Pub Date: Jan. 6th, 2015
ISBN: 978-0-345-53407-1
Publisher: Del Rey/Ballantine

World Fantasy Award finalist Lord (The Best of All Possible Worlds, 2013, etc.) offers a complex coming-of-age story about negotiating competing loyalties. 

Although this is presented as a stand-alone novel, it really isn’t one; readers unfamiliar with Lord’s previous work may have a hard time following its many threads. The action takes place in a galactic system of four planets and their colonies. People from each planet specialize in a particular aspect of humanity: For those from Sadira, it’s the mind; from Ntshune, the heart; from Zhinu, the body; and from Terra, the spirit.

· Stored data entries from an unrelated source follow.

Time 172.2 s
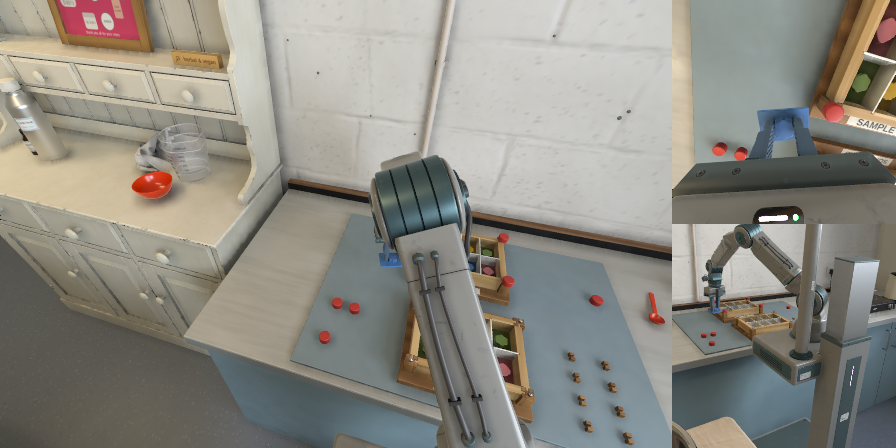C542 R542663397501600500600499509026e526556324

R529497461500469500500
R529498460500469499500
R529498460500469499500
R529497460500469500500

Rafi Abowen Delarua, of Terran descent, is a student at the Lyceum, a sort of reform school established “to bring together all the rogue and random psi-gifted of Cygnus Beta and teach them ethics, restraint, and community.” Threatened with being “capped”—made to wear a mind-control device—he escapes to Punartam, one of the colonies, where he joins a team of Wallrunners. Wallrunning, this galaxy’s answer to football or Quidditch, plays an intricate and mysterious role in the galaxy’s complicated social, political and perhaps military arrangements. It may also be somehow related to the ability of those with psi gifts to operate the mysterious Sediri mindships, powerful living spacecraft reminiscent of whales. Rafi is allied with a powerful family on his home planet, but on Punartam, he finds himself drawn in many directions and must learn where his loyalties lie.

Lord is at her best describing vividly alien bioformed landscapes and exploring subtle differences among uneasily allied cultures. But this novel, with its tentacled narrative structure and many references to previous events, is not the best entry to her world.